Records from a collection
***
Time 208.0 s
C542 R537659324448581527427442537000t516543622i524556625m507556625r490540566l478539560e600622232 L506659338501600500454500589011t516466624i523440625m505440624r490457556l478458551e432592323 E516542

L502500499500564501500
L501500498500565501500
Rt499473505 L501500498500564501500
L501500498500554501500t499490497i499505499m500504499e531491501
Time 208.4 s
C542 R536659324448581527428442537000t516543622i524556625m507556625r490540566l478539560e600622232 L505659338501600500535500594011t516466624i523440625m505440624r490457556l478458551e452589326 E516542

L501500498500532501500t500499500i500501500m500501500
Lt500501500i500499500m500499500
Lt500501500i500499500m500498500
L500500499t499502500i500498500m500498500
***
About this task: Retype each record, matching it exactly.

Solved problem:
Time 208.0 s
C542 R537659324448581527427442537000t516543622i524556625m507556625r490540566l478539560e600622232 L506659338501600500454500589011t516466624i523440625m505440624r490457556l478458551e432592323 E516542

L502500499500564501500
L501500498500565501500
Rt499473505 L501500498500564501500
L501500498500554501500t499490497i499505499m500504499e531491501
Time 208.4 s
C542 R536659324448581527428442537000t516543622i524556625m507556625r490540566l478539560e600622232 L505659338501600500535500594011t516466624i523440625m505440624r490457556l478458551e452589326 E516542

L501500498500532501500t500499500i500501500m500501500
Lt500501500i500499500m500499500
Lt500501500i500499500m500498500
L500500499t499502500i500498500m500498500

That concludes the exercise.